Camp X-Ray, o cenário mais sombrio de Guantánamo

Cerca de 300 celas cobertas de mato, terra e restos mortais de animais fazem parte hoje do que foi o primeiro cenário da prisão de Guantánamo


EFE | BASE NAVAL DE GUANTÁNAMO (CUBA)

Cerca de 300 celas cobertas de mato, terra e restos mortais de animais fazem parte hoje do que foi o primeiro cenário da prisão de Guantánamo, o Camp X-Ray, um lugar com aspecto ainda sinistro e cuja imagem ainda não conseguiu se livrar do conceito de "tortura".

A temperatura não fica abaixo de 30 graus, e a sensação é muito úmida. De longe já se vislumbra o visual totalmente abandonado do complexo, e agora, quando se entra nele, ninguém checa as credenciais de imprensa. Apenas um par de cadeados o protege.


"Tivemos que pedir permissão para cortar a grama para que a prisão pudesse ser visitada", explica o soldado que escolta a Agência Efe pelas instalações. "Era impraticável. Em alguns lugares, chegava até aqui", diz, apontando o próprio ombro.

O que resta de Camp X-Ray não pode ser tocado, e o terreno sobre o qual foi construído está impossibilitado de ser reutilizado, pois ainda há investigações sobre o que ocorreu no local.

O complexo foi idealizado em meados dos anos 90 para manter presos imigrantes e refugiados que cometeram algum tipo de crime em sua tentativa de chegar ao território americano provenientes do Caribe, em sua maioria de Cuba ou Haiti.

No entanto, após os atentados às Torres Gêmeas, em 2001, e depois da guerra contra o terror iniciada pelo presidente George W. Bush, a prisão jamais voltaria a passar despercebida e ganharia um espaço nos livros de história.

"Os assassinos mais perigosos, impiedosos e melhor treinados sobre a face da terra" se tornaram inquilinos da penitenciária quase improvisada, segundo a própria definição do Pentágono, até que as demais dependências fossem construídas.

De janeiro a abril de 2002, 311 supostos terroristas ligados aos atentados ou à rede terrorista Al Qaeda permaneceram em celas de apenas seis metros quadrados que dividiam.

Os presos não tinham privacidade ou um lugar para realizar suas necessidades fisiológicas. As celas eram dispostas uma após a outra, sem maior infraestrutura, sobre um solo cheio de formigas.

"Passavam uma bacia e faziam nela, diante de todos", explicou o soldado.

O mesmo ocorria com os banhos, que eram tomados em pequenas cabines de grade com uma torneira no alto, e que após queixas dos prisioneiros passaram a ser cobertas por um papel que cobria até os órgãos sexuais enquanto se limpavam.

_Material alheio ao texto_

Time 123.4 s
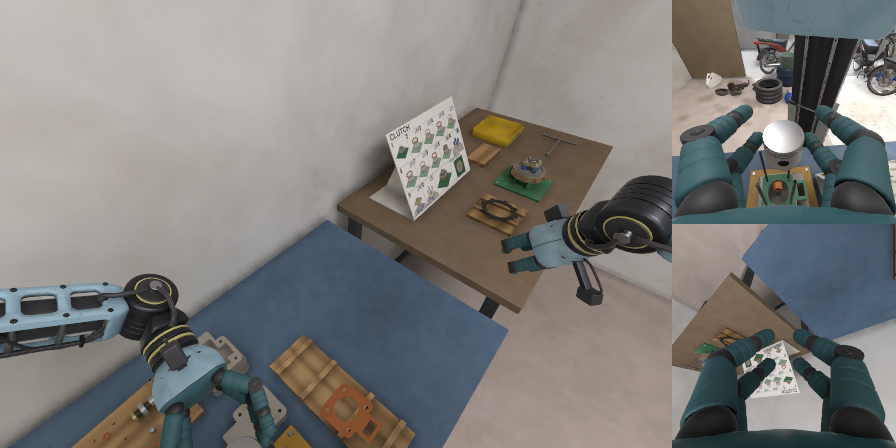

Além de um posto da Cruz Vermelha, cujo símbolo dura até hoje desgastado pelo tempo, a alguns metros das celas ainda se mantêm de pé as três dependências construídas para os interrogatórios.

O governo americano, ansioso por obter informações que dessem respostas ao que tinha ocorrido meses atrás em Nova York, transferia os presos algemados em uma maca, nas quais sentados em frente aos oficiais eram submetidos a interrogatórios.

Ao se entrar hoje nestes aposentos de madeira frágil, ainda se pode ver a mesa de madeira que separava o preso do agente, seu banco preso ao piso e o quarto contíguo onde a equipe de inteligência traduzia, registrava e comparava dados.

A escuridão da sala poderia ser um pequeno alívio após tantas horas ao sol do Caribe, mas lá dentro não havia uma calorosa recepção. Ao longo dos anos, diversos membros das Forças Armadas e das agências de inteligência do país reconheceram que dentro destas paredes foram aplicados procedimentos que violavam os padrões e as leis internacionais, imagens que agora só existem em suas memórias.

O Camp X-Ray segue de pé 12 anos depois, escondido pela passagem do tempo, o mato e o abandono, testemunhas de um dos capítulos mais sombrios da história recente dos Estados Unidos e túmulos de segredos e dúvidas nunca esclarecidos.